Этическое освещение религии и истории свойственно преимущественно каноническим пророкам; однако нужно думать, что борьба этического пророчества с ложным выступает за пределы собственно третьего периода еврейского пророчества, простираясь и на раннейшее время, как о том можно судить по пророческому характеру Моисея358, по деятельности Нафана359 и Илии360. Но что прежде совершалось частично и случайно, то более полно и решительно совершено каноническими пророками.

Этическое пророчество в истории еврейской религии имеет выдающееся значение: оно придало нравственный характер ветхозаветному монотеизму. Этический монотеизм открылся созерцанию пророков преимущественно в течении современной им истории. Канонические пророки жили в эпоху всемирных царств. Еврейский народ был вовлечен в систему мировых народных отношений. Ассирийская монархия поглотила северное израильское царство, падением которого возвысилось значение Иудеи; затем сменившее Ассура халдейское царство пленило иудеев; властью персидского царя иудеи были возвращены из плена, оставаясь в зависимости от могущества персидского царства. Вместе с тем как религиозное созерцание пророков получало универсальную безграничность, оно становилось этическим. Иегова как всемогущий владеет всем миром, небом и землей; как праведный Он одинаково судит все народы. Богоизбранный народ отягощается могущественными монархиями ассирийцев и халдеев и освобождается распоряжением персидского царя: все это делается по воле Иеговы и по Его правде. Ассур исполняет советы Иеговы, он – бич гнева Его, жезл в руке Ассура служит орудием Его негодования361, Навуходоносор – раб Его362 и Кир – помазанник Его363. С полною ясностью выражается у пророков истина универсальных целей ветхого завета. В планы Иеговы входят все народы364, Он воцарится над всею землею365, все народы будут призывать Его имя и единодушно служить Ему, все народы придут к горе Его дома366. Иегова управляет вселенной, ничто не ускользает от Его промышления, все народы равны пред Ним: сыны ефиоплян для Него таковы же, как сыны израилевы. Не Он ли вывел Израиля из земли Египетской, филистимлян из Кафтора и арамлян из Кира367? Если Израиль Его наследие, то и египтяне – народ Его и ассирияне – дело рук Его368. Его око на всех людей, как и на все колена израилевы – на Емаф, на Тир и Сидон369, Он посещает всех, обрезанных и необрезанных, Египет и Иудею, и Едома, и сыновей Аммоновых, и Моава370.
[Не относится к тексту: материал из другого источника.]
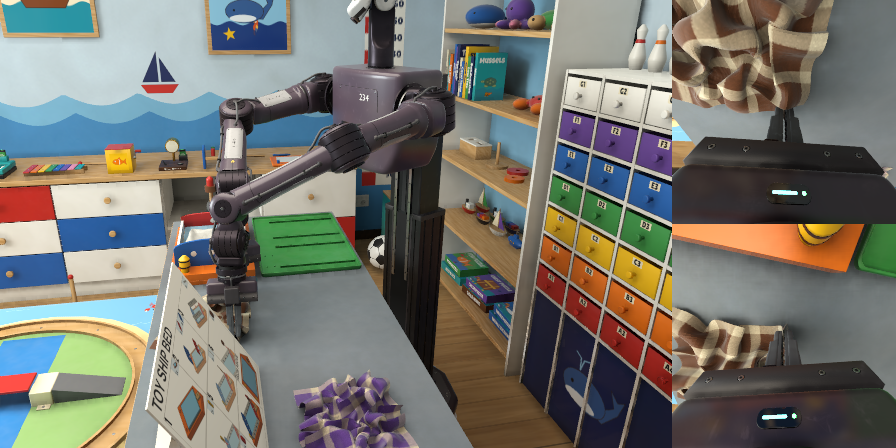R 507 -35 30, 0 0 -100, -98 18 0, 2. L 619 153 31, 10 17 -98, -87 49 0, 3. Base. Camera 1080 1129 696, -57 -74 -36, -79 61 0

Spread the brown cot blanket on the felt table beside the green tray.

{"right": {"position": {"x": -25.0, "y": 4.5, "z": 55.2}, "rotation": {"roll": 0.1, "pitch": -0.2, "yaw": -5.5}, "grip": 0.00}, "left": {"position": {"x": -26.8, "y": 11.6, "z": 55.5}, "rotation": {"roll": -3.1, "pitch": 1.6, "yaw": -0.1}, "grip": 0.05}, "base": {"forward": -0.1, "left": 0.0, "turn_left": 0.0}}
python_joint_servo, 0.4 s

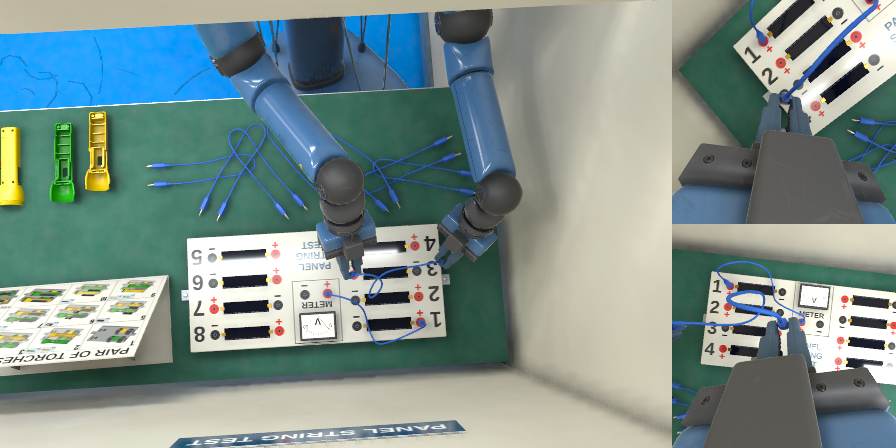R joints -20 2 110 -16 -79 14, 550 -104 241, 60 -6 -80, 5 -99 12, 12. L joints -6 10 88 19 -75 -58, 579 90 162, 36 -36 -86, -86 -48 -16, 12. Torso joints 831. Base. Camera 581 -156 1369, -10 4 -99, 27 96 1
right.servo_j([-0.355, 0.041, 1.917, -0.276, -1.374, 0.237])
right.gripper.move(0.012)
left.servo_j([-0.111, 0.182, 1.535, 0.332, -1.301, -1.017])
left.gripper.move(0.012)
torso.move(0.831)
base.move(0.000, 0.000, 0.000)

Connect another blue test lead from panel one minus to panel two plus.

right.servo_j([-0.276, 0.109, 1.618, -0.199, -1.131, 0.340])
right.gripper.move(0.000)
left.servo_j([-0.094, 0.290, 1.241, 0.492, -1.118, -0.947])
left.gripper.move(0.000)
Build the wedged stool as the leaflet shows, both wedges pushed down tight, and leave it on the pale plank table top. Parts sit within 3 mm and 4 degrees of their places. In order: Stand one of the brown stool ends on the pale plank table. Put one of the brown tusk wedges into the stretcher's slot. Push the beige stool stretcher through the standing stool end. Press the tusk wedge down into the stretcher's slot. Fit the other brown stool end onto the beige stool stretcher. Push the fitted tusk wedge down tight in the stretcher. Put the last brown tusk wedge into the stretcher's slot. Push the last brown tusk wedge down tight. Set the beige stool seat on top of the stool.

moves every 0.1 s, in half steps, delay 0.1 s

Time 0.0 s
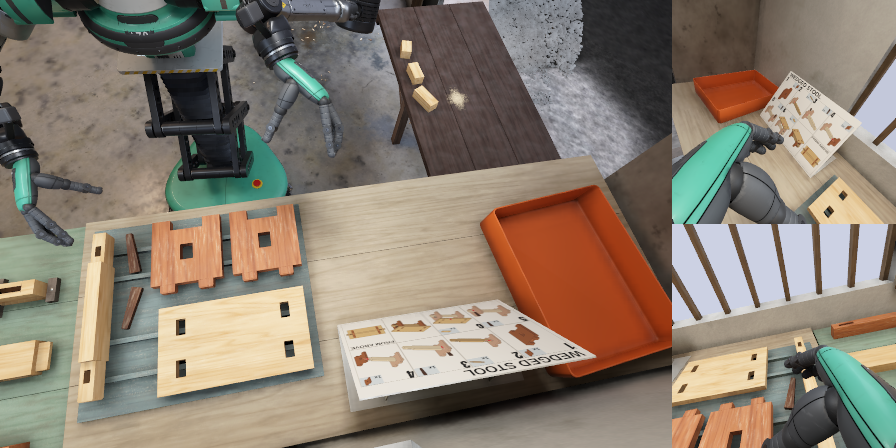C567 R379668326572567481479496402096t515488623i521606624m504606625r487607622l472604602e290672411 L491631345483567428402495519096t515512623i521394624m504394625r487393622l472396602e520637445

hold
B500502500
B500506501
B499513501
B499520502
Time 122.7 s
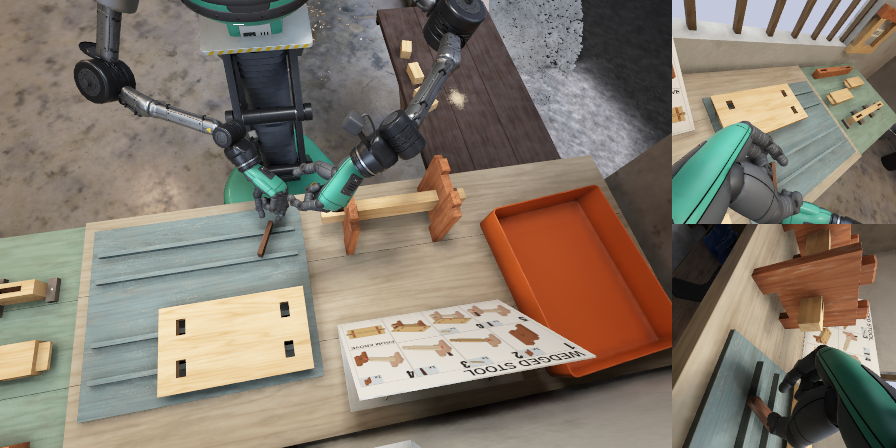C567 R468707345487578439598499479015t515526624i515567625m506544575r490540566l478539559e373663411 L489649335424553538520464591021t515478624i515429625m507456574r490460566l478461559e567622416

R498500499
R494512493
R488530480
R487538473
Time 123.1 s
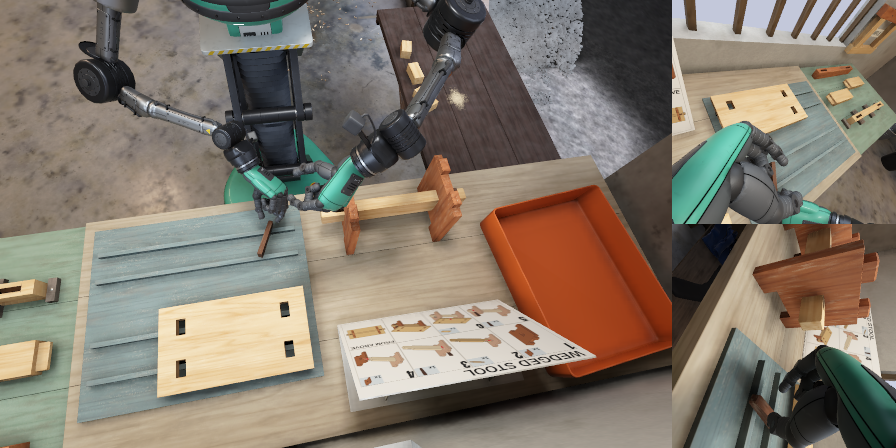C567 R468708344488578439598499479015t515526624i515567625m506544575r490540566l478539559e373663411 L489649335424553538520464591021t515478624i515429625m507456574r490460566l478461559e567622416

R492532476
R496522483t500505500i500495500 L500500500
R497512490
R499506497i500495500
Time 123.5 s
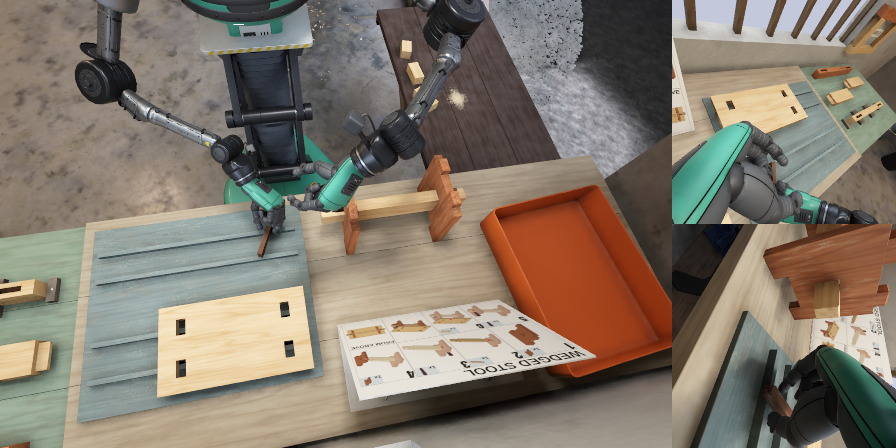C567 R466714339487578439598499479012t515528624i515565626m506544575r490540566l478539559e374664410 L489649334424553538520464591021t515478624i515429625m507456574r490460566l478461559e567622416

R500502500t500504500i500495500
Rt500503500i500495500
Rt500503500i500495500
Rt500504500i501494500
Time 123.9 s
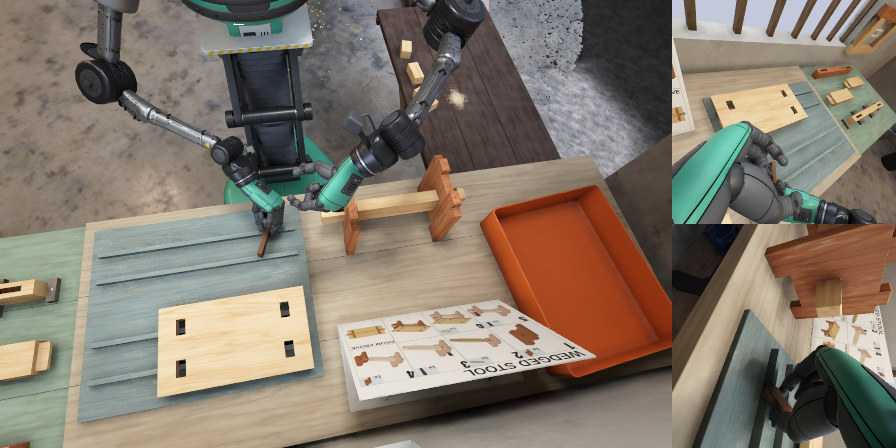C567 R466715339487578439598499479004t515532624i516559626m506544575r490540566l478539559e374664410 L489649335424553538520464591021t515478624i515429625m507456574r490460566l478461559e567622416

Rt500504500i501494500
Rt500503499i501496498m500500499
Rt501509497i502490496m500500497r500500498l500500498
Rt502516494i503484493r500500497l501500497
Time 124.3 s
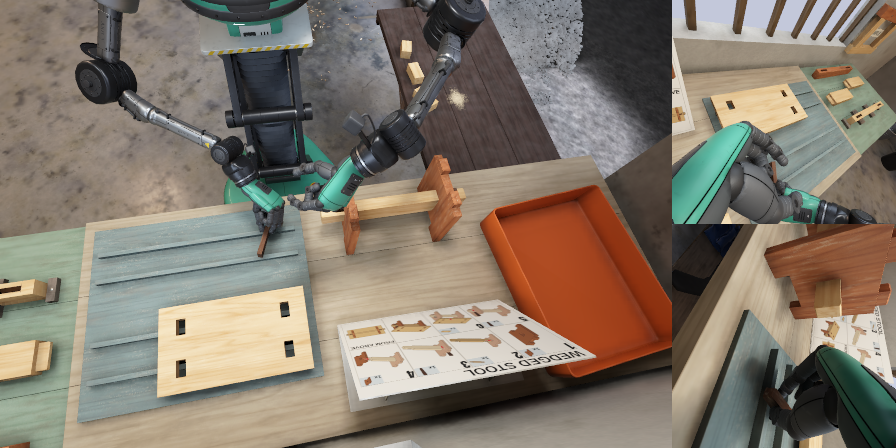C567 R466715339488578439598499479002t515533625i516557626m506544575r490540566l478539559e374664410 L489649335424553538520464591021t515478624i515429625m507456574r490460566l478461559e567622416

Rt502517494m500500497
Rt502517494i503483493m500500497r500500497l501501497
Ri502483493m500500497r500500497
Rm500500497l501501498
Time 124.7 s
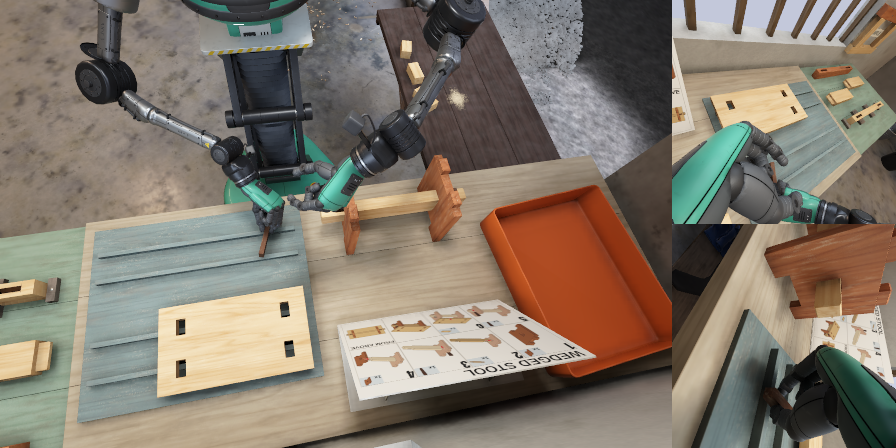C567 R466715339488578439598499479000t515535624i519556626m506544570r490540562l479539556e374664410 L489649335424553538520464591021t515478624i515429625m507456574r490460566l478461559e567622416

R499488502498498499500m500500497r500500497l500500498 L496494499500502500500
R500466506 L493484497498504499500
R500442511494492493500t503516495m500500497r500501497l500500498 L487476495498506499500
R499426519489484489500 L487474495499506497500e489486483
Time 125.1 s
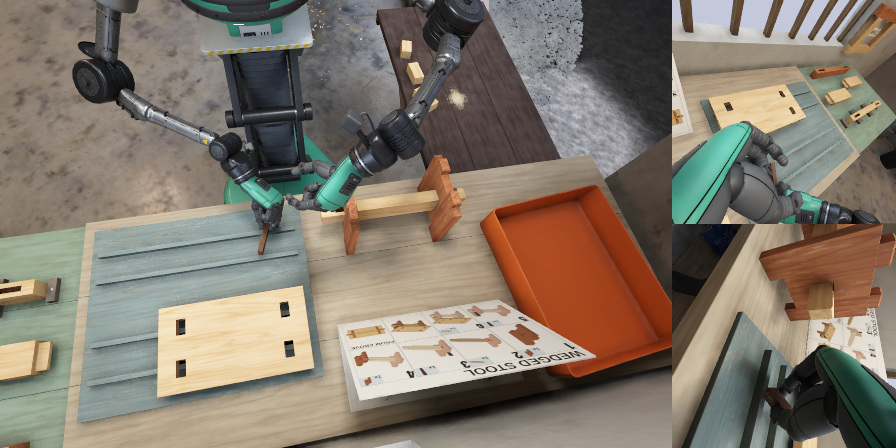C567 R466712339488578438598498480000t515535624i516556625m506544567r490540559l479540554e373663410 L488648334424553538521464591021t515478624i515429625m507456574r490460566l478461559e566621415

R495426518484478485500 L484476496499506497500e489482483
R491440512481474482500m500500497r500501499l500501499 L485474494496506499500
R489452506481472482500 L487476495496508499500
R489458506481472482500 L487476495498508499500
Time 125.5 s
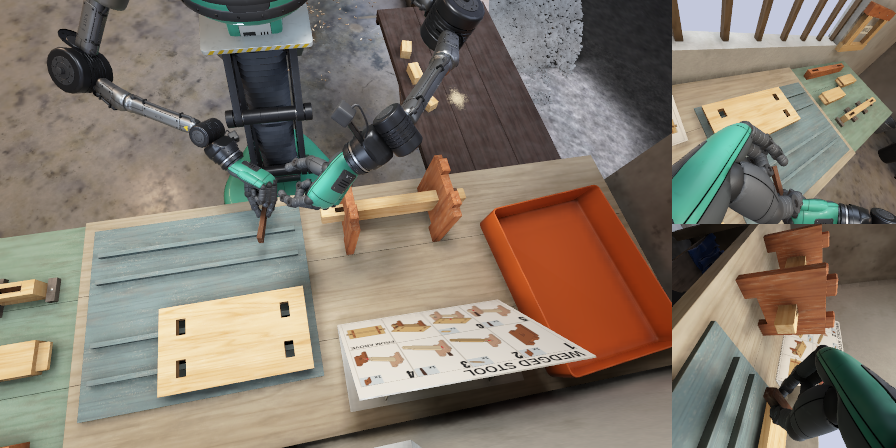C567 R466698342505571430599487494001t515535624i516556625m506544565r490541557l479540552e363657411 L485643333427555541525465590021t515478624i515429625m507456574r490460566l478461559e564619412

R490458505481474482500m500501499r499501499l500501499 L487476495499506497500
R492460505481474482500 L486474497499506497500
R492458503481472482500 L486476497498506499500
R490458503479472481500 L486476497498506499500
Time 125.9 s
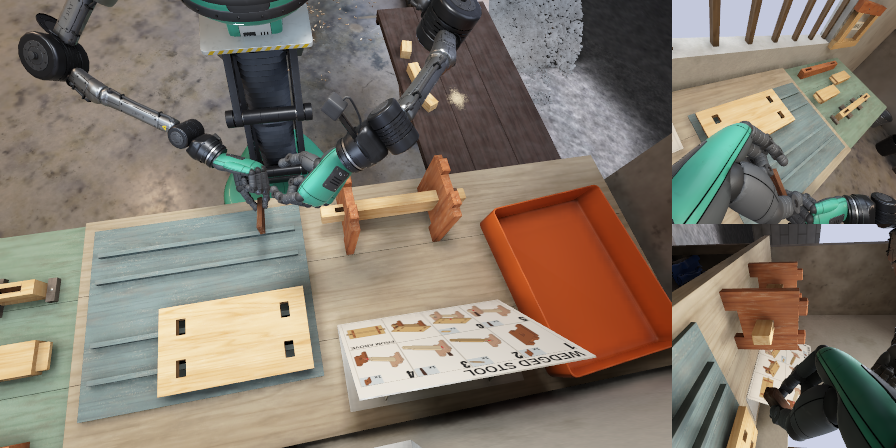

Беспримерно высокий и чистый еврейский монотеизм, о котором было сказано выше, есть преимущественный результат пророческой проповеди. Идея Бога – Господа всей земли и всех народов, Вождя не только еврейских войск, но и всего небесного воинства (הַשָמַים צבָא), Владыки всей природы – соединяется у пророков с именем Иегова Саваоф צבָאות (אלהייְהוָה 371.

Ближайшим раскрытием религиозно-этической идеи пророков являются понятия правды и милости, с преобладающим значением правды.

Мы уже видели, что в древнееврейском строе религиозных понятий строгая правда не имела места. Напротив, в этической проповеди пророков, имевших пред своим взором расширенный горизонт истории и долгий опыт народной жизни, Иегова является Богом праведным, любящим правду и праведников, требующим от людей правды. По знаменательным словам пророка Исаии, «Иегова Саваоф прославится в суде и Бог святый явит святость Свою в правде»372, т.е. Бог открывает Свою природу преимущественно в этическом отношении к людям, в суде и правде, а не в физическом всемогуществе и неограниченном произволе. Откровение Иеговы в истории, Его отношение к народам определяется Его праведным судом: «поднимается Иегова на суд и восстает, чтобы судить народы»373. Иегова творит милость, суд и правду на земле, – только это Ему благоугодно; в суде и правде Он посещает всех, обрезанных и необрезанных, Египет и Иудею, Едома, Аммона, Моава»374. Праведный Иегова любит правду и праведника, а нечестивого и насильника ненавидит душа Его375. Спасает и награждает Он не иначе, как по правде Своей376. В частности, отношение Иеговы к Своему избранному народу управляется тем же принципом правды: «только вас избрал Я из всех племен земли, говорит Иегова Израилю, – потому и взыщу с вас за все беззакония ваши»377. Иегова не Ваал – бог силы и произвола, а муж, обручивший Себе Израиля правдою и правосудием378.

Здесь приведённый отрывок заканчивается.